From Internet Patent News Service by Greg Aharonian, January 3, 2011
 
The 25 November edition of Nature has a brief book review of a new book, “Information and the nature of reality: from physics to metaphysics“, edited by Paul Davies (Cambridge University Press, 398 pages, $30). Let me bold and capitalize the first sentence of the review, to once again drum into the heads of the proudly-ignorant in the 35 USC 101 wars:
INFORMATION, RATHER THAN MASS AND ENERGY, IS COMING TO BE SEEN AS THE FUNDAMENTAL CURRENCY OF THE UNIVERSE.
or  Informacion, en lugar de masa y energia, esta llegando a ser visto como la moneda fundamental del universoLet me blunt – any judge or lawyer who argues that information isn’t physical in the context of patent law – SHOULD BE IMMEDIATELY DISBARRED.

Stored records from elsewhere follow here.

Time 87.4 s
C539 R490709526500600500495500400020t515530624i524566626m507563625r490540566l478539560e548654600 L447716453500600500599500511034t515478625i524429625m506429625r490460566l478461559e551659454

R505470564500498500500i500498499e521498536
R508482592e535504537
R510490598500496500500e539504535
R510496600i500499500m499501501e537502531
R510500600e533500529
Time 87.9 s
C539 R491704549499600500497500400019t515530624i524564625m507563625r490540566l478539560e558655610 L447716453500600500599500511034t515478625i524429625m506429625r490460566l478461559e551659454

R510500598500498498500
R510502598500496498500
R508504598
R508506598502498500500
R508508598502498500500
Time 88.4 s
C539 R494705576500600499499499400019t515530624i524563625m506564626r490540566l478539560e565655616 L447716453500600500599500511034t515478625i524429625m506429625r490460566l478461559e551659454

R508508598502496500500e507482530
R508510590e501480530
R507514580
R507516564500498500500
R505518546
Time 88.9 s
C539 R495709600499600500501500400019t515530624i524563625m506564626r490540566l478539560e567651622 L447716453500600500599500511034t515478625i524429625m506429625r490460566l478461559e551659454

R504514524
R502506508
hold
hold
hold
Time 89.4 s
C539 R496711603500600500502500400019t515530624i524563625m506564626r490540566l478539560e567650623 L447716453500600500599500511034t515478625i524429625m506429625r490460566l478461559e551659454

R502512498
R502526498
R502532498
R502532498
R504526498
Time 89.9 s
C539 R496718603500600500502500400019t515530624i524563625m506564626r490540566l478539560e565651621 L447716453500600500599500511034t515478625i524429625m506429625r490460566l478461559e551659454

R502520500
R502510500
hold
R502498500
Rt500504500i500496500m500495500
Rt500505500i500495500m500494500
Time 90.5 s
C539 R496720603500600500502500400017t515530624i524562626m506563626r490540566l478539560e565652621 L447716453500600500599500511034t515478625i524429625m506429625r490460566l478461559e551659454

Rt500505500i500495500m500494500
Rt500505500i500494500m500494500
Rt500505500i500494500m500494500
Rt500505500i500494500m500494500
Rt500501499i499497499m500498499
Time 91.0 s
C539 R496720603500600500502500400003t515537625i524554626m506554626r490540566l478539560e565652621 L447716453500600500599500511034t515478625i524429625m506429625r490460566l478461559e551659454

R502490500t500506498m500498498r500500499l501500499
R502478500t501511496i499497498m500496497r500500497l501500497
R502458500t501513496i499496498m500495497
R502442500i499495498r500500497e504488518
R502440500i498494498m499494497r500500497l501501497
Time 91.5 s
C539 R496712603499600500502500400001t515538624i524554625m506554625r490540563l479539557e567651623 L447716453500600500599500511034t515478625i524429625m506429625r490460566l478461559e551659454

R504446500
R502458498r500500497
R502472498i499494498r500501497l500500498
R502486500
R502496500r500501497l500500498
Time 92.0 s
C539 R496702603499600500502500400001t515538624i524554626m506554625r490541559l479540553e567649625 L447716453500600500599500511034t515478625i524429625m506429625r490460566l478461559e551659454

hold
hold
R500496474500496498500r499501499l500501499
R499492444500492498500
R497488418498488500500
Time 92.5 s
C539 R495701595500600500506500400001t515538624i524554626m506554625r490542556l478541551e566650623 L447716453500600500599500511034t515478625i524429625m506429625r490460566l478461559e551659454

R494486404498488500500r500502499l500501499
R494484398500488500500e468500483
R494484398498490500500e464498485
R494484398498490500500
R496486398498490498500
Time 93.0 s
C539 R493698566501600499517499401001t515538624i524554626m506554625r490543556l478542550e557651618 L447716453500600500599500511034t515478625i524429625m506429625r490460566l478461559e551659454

I am tired of the scientifically-ignorant polluting patent caselaw, especially judges who seem to have forgotten much that they learned at MIT. Leave the logical contradictions and vagueness to copyright lawyers – let’s face it, there is nothing more utterly, hopelessly, fatally, nonsensically vague as 17 USC 102 a AND b – and for any open source lawyers reading this, there is actually a 17 USC 102b.

The rest of the book review:

Eminent scientists, philosophers and theologians come together in this anthology to chart this shift in thinking.  After describing the historical development of theories of quantum, biological and digital information, they contrast biological and physical approaches to information and examine the philosophical and ethical implications of the concept.

The patent world should be having such debates, WITH JUDGES IN THE AUDIENCE, not on the panels. Time for the judges to learn something about what they are guessing about in their opinions (which I blame on the AIPLA not taking this issue seriously).